- Movie logo
- Directed by: Suzad Iqbal Khan
- Written by: Suzad Iqbal Khan
- Produced by: Mahendra Dhariwal
- Starring: Srishti Sharma Sudhanshu Shawar Ali
- Production company: Mango Movies
- Release date: 2015;
- Country: India
- Language: Hindi

= Monsoon (2015 film) =

2015 film directed by Suzad Iqbal Khan

Monsoon is a 2015 Indian Bollywood romantic drama film produced by Mahendra Dhariwal and Jitender Gulati and directed by Suzad Iqbal Khan. The film stars Srishti Sharma, Sudhanshu, Shawar Ali, Vijay Singh and Raja Gulati. The film was given an A certificate, due to bold scenes. It was released on 20 February 2015. Although the film emerged as a box office disaster, it did well in the C centres where it was targeted. The story of the film is loosely based on an Italian romantic drama film Malèna.

== Plot ==
It is a story of coming of age of a teen, a 15 yr old boy falls in love with a 28 yr old married woman, whose husband (a forest officer) dies while he is on duty.

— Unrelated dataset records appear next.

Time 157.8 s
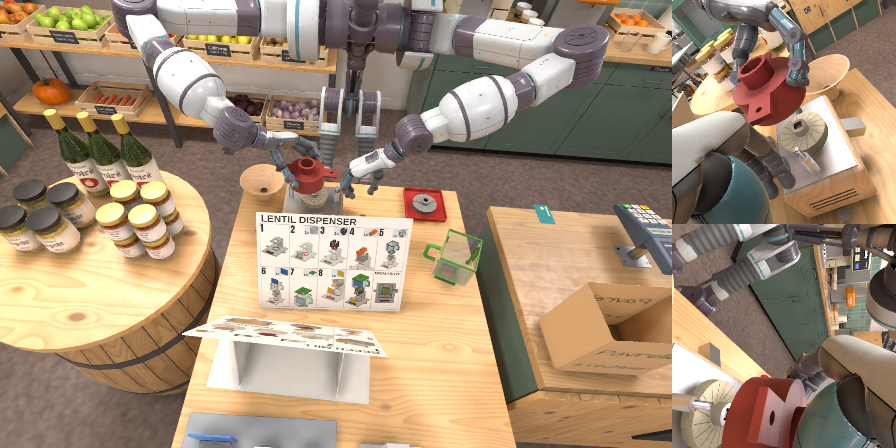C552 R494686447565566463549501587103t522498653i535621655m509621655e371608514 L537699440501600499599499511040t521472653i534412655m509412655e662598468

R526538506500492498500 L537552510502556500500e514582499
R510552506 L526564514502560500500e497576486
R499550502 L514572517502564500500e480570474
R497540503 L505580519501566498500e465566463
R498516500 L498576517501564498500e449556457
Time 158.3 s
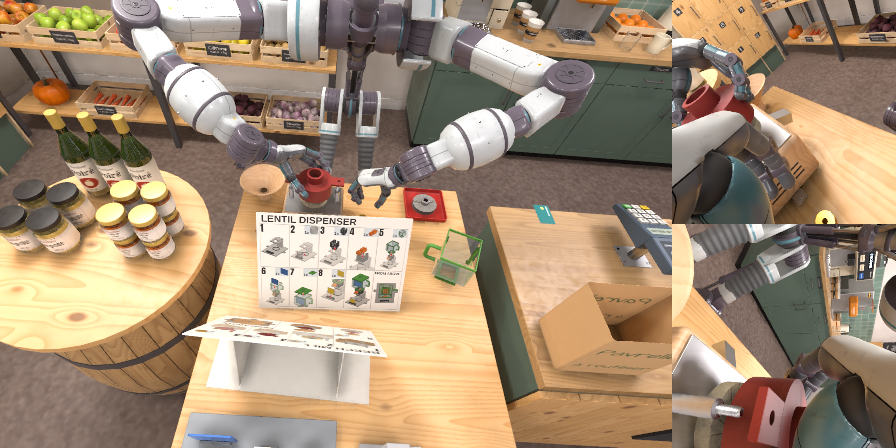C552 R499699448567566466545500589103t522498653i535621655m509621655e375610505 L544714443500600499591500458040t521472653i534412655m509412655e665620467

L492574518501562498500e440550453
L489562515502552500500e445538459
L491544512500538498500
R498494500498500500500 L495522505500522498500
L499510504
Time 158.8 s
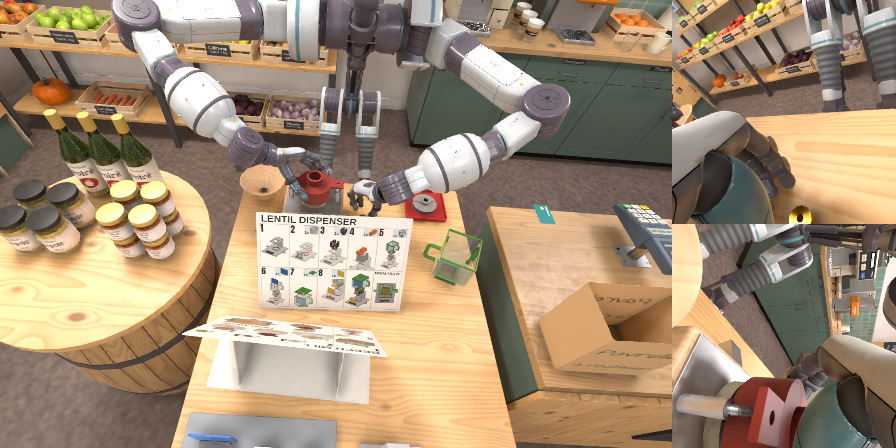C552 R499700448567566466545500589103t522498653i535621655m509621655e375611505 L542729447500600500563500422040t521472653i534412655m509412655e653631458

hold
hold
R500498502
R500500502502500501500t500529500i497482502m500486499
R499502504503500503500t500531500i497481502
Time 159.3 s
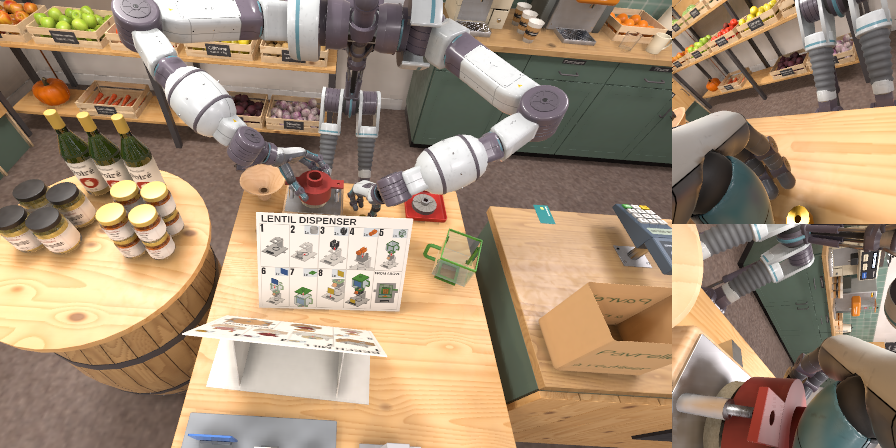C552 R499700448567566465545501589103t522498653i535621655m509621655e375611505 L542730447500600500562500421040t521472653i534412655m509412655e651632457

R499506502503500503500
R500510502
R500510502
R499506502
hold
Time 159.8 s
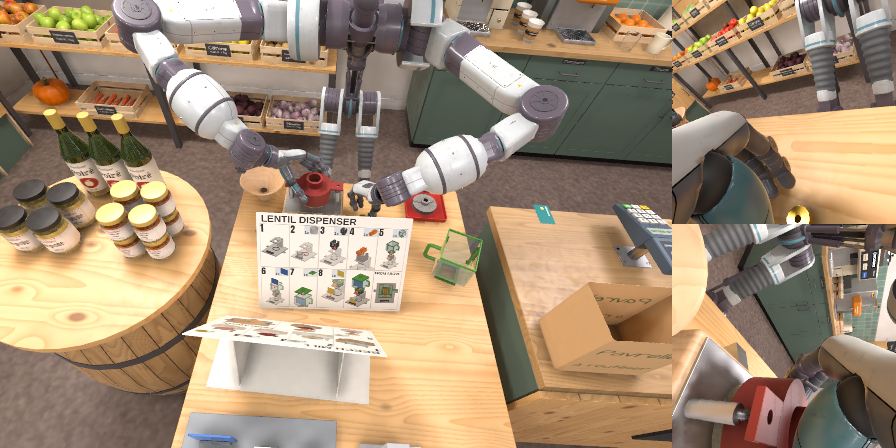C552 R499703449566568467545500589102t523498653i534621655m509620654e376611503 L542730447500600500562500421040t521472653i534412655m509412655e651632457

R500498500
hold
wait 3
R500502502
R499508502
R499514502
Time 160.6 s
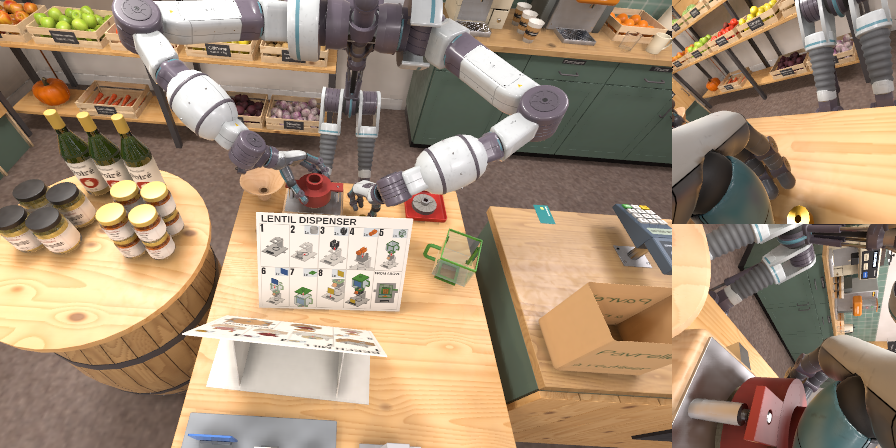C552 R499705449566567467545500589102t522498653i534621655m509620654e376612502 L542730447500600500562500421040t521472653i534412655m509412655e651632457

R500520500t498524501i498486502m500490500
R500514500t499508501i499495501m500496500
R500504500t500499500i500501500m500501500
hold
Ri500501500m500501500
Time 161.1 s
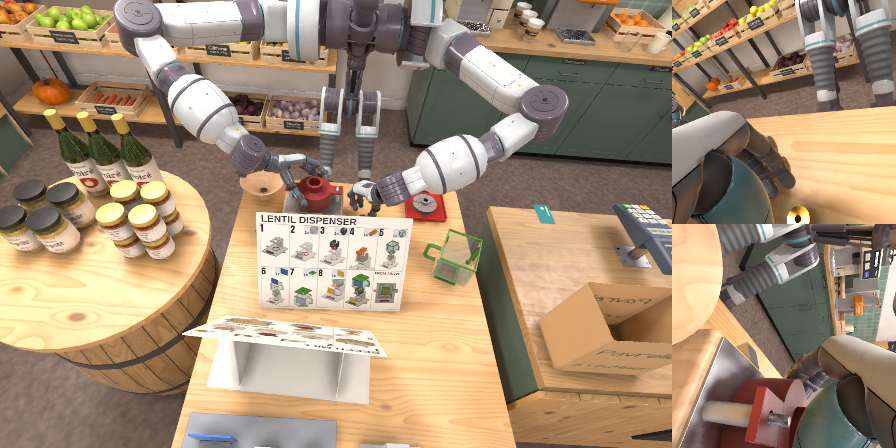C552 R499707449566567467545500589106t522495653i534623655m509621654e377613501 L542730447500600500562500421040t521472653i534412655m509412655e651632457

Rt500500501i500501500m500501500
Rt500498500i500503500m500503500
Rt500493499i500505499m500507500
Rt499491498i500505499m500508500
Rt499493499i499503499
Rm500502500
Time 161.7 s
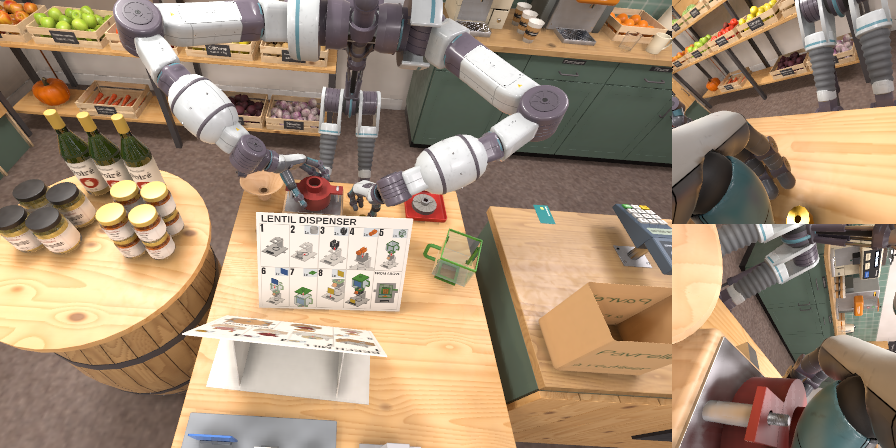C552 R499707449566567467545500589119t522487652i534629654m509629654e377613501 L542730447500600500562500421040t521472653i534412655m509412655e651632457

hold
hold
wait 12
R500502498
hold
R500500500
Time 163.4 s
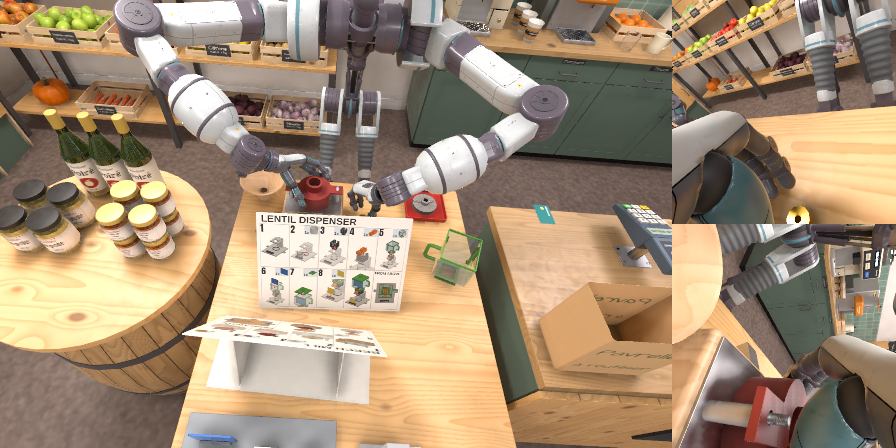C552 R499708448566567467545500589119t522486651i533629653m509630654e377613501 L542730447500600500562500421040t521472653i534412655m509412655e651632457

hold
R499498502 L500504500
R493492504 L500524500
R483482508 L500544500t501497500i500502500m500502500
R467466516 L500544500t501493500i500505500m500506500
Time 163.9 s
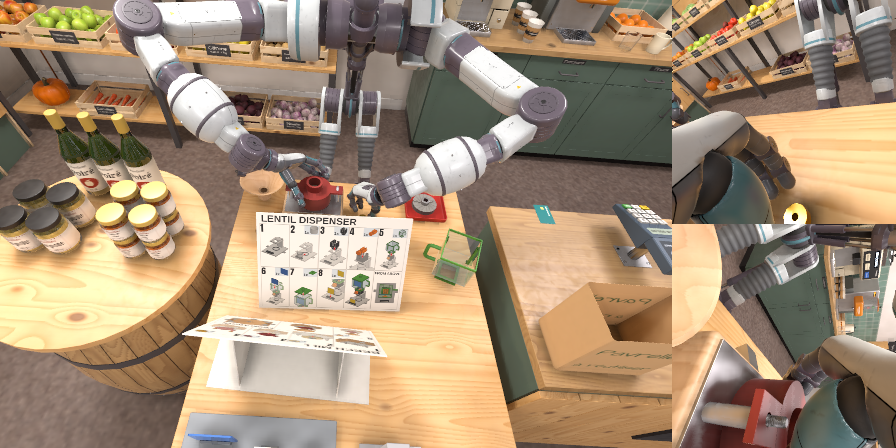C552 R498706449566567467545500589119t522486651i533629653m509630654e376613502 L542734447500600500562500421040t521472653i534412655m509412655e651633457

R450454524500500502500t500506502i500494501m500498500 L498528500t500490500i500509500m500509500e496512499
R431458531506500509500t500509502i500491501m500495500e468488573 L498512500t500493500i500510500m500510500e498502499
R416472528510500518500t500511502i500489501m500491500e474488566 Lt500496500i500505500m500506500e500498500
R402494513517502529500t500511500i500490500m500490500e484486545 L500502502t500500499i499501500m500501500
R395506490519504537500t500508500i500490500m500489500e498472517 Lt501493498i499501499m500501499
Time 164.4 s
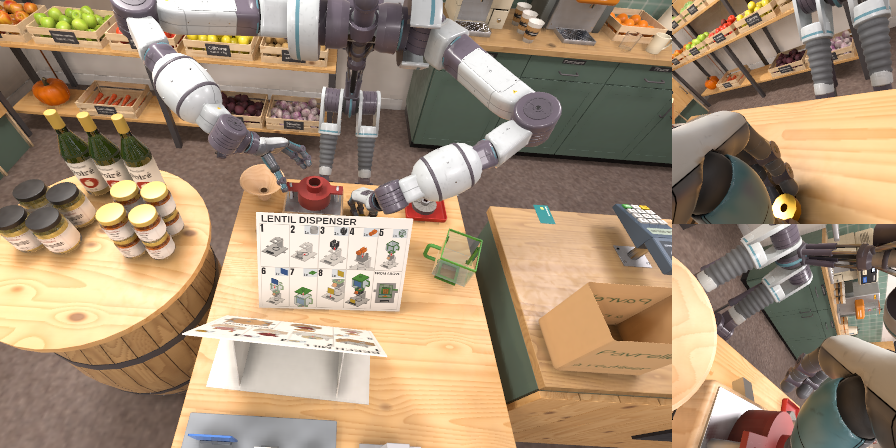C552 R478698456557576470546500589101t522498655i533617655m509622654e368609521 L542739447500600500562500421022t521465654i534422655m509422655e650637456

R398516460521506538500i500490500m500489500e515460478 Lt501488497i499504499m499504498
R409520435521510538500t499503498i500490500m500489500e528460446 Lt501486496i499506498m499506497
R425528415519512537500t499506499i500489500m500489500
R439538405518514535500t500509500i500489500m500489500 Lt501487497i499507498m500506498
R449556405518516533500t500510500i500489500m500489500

The boy starts to lust for the girl, besides also developing a feeling of love for her. But the evils of the society don't want the girl to live respectfully. The film revolves around the dreams and fantasies of the teen and the way he protects the woman from the evil society.

== Cast ==
- Srishti Sharma
- Sudhanshu
- Shawar Ali
- Vijay Singh
- Raja Gulati

==Censor rating==

The film went for censor formalities on 18 February 2015, and got an A certificate, due to its highly explicit sexual content, along with 13 cuts ordered in kisses, masturbation, cleavage exposures etc., by the Board.

==Box office==

The film collected ₹ 1 crore 80 lakhs at the Indian box office.